Около сотни яицких казаков заторопились. Старший из них сказал почти сурово:
– Слышь, Маркел, поспешим! Неровен час, майор Наумов следом солдат пошлет. Чей это парень? Выскочил из кустов, будто нечистая сила из-под печки!
– Самарца Данилы Рукавкина внук, – ответил Маркел Опоркин. – Сам-то купец, должно, выехал, а сей пострел везде поспел, сбежал от сурового деда и его крепкой порки за самовольство… Говори, Тимоша, старшине Андрею Витошнову, чего умыслил? Недосуг нам пеньками на бугре торчать, сражение вот-вот начнется.
– Возьмите и меня с собой, желание есть послужить государю Петру Федоровичу. На коне ездить обучен, из пистоля стрелять тако ж умею, подпоручик самарского гарнизона Илья Кутузов учил. Сгожусь и как грамотей, писать и читать горазд.
Витошнов крякнул, обернулся к пожилому казаку, сказал:
– Кузьма, посади его к себе на поводного коня да присматривай за ним, чтоб не свалился. Потом разберемся, куда пристроить.
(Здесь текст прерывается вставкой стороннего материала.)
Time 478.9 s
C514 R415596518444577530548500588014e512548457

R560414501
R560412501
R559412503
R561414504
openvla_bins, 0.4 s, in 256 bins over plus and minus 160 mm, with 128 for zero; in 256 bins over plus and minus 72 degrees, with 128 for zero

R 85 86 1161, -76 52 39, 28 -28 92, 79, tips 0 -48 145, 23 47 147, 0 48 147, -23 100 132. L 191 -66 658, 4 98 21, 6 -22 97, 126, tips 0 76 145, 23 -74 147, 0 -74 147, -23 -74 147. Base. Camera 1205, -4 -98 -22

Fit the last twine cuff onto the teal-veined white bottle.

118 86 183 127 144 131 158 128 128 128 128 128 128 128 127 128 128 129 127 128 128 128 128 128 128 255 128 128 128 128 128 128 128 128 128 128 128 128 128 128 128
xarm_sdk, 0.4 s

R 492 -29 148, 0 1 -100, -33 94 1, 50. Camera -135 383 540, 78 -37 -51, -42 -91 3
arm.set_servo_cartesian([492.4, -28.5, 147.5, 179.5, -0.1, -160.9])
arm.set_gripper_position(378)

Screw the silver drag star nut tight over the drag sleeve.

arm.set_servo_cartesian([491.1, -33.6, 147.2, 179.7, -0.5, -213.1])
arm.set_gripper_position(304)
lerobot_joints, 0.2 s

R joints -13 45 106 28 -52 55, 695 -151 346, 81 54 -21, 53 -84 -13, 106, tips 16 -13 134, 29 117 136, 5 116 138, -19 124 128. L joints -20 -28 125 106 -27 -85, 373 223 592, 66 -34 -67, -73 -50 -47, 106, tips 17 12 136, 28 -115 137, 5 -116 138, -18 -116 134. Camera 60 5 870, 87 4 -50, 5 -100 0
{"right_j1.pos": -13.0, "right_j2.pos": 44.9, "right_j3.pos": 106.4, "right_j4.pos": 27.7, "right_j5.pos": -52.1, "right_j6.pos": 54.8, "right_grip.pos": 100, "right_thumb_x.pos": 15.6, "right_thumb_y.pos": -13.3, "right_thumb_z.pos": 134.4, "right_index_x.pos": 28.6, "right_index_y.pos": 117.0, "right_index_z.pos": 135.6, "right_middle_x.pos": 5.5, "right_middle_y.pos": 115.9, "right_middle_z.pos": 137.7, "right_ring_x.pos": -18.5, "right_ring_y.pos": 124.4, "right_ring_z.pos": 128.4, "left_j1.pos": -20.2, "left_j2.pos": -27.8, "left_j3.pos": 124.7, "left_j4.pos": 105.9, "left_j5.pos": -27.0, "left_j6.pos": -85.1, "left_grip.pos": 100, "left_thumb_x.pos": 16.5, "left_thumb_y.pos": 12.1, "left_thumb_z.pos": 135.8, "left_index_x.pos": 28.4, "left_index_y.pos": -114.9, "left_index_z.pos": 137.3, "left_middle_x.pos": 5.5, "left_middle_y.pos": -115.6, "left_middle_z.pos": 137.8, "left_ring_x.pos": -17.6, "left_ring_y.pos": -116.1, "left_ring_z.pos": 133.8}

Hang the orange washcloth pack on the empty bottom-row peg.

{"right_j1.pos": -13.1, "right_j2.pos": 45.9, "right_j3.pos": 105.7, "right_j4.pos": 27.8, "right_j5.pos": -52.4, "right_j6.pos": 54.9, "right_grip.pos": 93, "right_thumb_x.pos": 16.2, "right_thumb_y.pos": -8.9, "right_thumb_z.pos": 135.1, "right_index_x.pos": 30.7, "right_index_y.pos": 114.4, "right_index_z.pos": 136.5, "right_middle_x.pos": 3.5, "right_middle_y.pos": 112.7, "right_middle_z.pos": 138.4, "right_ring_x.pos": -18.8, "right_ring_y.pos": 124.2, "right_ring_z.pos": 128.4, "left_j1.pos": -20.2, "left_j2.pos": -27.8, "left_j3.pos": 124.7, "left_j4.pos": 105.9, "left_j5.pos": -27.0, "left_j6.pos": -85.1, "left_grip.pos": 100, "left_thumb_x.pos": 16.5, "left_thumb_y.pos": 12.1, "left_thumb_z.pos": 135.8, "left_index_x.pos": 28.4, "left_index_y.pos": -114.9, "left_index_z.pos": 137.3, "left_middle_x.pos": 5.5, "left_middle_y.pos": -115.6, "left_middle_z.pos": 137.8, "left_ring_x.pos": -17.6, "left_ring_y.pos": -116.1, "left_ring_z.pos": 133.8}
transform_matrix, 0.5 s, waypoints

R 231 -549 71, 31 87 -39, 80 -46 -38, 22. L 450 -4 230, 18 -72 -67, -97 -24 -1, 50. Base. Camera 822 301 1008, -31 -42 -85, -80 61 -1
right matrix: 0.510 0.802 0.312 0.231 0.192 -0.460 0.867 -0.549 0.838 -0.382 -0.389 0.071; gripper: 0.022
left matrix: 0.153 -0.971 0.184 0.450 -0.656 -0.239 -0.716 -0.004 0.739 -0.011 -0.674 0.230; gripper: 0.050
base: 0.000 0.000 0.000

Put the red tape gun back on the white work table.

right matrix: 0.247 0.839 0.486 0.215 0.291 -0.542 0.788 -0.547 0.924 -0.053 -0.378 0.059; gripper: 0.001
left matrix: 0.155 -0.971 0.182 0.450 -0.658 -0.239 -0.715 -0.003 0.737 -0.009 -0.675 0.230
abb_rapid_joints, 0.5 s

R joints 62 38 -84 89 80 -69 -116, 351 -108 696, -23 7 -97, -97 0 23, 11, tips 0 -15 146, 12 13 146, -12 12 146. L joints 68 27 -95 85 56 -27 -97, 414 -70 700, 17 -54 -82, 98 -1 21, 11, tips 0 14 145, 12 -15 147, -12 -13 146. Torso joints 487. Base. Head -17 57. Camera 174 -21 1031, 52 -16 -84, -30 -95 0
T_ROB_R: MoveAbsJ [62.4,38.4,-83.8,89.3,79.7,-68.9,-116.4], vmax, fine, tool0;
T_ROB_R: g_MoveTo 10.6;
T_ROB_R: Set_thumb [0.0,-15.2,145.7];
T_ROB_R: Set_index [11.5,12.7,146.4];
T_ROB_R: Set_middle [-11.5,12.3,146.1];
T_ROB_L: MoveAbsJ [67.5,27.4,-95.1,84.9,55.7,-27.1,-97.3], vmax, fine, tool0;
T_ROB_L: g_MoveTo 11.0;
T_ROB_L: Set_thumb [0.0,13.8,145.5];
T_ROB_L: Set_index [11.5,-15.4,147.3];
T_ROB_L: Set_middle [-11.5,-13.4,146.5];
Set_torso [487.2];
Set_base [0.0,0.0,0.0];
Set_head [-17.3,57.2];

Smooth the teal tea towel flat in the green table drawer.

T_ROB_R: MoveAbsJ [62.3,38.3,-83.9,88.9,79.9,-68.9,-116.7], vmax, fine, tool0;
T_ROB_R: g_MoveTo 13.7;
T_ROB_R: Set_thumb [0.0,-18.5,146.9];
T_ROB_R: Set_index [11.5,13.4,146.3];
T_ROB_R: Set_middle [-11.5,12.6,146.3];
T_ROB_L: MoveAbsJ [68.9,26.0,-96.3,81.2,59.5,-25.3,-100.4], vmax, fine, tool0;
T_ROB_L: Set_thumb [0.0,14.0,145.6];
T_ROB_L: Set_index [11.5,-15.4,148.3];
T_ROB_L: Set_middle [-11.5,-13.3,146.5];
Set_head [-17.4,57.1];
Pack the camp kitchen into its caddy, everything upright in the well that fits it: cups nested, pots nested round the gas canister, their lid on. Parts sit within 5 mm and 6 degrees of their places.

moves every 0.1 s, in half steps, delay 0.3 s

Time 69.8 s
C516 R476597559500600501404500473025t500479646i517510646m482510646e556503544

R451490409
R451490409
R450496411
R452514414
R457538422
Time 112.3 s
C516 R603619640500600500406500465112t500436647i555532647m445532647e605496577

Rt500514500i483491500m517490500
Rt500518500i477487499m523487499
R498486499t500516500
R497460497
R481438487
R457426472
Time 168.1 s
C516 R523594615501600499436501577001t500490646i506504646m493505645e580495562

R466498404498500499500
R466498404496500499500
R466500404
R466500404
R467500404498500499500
Погнали, братцы!
Тимошка легко вскочил в седло, разобрал поводья, ноги уверенно вдел в стремена и, успокаивая коня, погладил его по шее, склоняясь доверительно к гриве.
– Ишь ты, купец-батыр! – улыбнулся пожилой, лет шестидесяти казак, покривив верхнюю, сильно порченную шрамом губу. – Держись рядом да не зевай, ежели пальба начнется: пуля, брат, жужжит как шмель, а ежели стукнет в лоб, то не одной только шишкой отделаешься, но и заупокойную себе исхлопочешь…
А под Яицким городком события перед этим разворачивались вот каким чередом.
Ранним утром, оставив Бударинский форпост, войско вновь объявившегося Петра Федоровича двинулось к столице яицкого казачества.
Тимошка, затаившись в сырых росистых зарослях Чагана, близ брода, видел, как до двух сот верховых с копьями и со знаменами надвинулись со степи, издали присматриваясь, откуда легче ворваться в город. Внутри земляного кремля, должно с великого испуга, гремел несмолкаемый набатный звон. Солдаты гарнизона густо заполнили вал, дымились зажженные фитили пальников, метались по улочкам перепуганные женки, ловили вертких казачат и впихивали их в глубокие погреба: пусть лучше с лягушками там скачут от холода, нежели под бомбу попадут.
Из городского кремля в южную сторону по мосту спустилась воинская команда майора Наумова – Тимошка знал того майора в лицо, не один раз видел его в лавке дедушки Данилы. Солдаты поставили пушки перед мостом, казаки не особенно спешно выстроились со своими есаулами и сотниками впереди – ждут, кто первым начнет сражение. Две с половиной версты, не более – так определил на глаз расстояние Тимошка – разделяли противников. Но ни сподвижники Петра Федоровича, ни солдаты и казаки Наумова не отваживались выступить первыми.
– Вона-а, началось-таки! – Тимошка завозился в кустах, стряхивая на себя крупную холодную росу, привстал в высоком разнотравье около зарослей и увидел, как три всадника, размахивая маленькими знаменами на копьях, отъехали от Петра Федоровича и приблизились уверенно к отряду майора Наумова. Встречь им выехали казацкие старшины, сошлись, но сабли из ножен не вынули и копья в дело не пустили – потолклись на месте некоторое время, разъехались. Среди казаков Наумова довольно скоро произошла какая-то свара, и тут же с полета человек отделились от отряда, широко рассыпавшись по полю и беспрестанно оглядываясь, опасаясь получить картечный хлестский заряд в спины, умчались на юг. Там их встретили ликованием, стрельбой из ружей в воздух.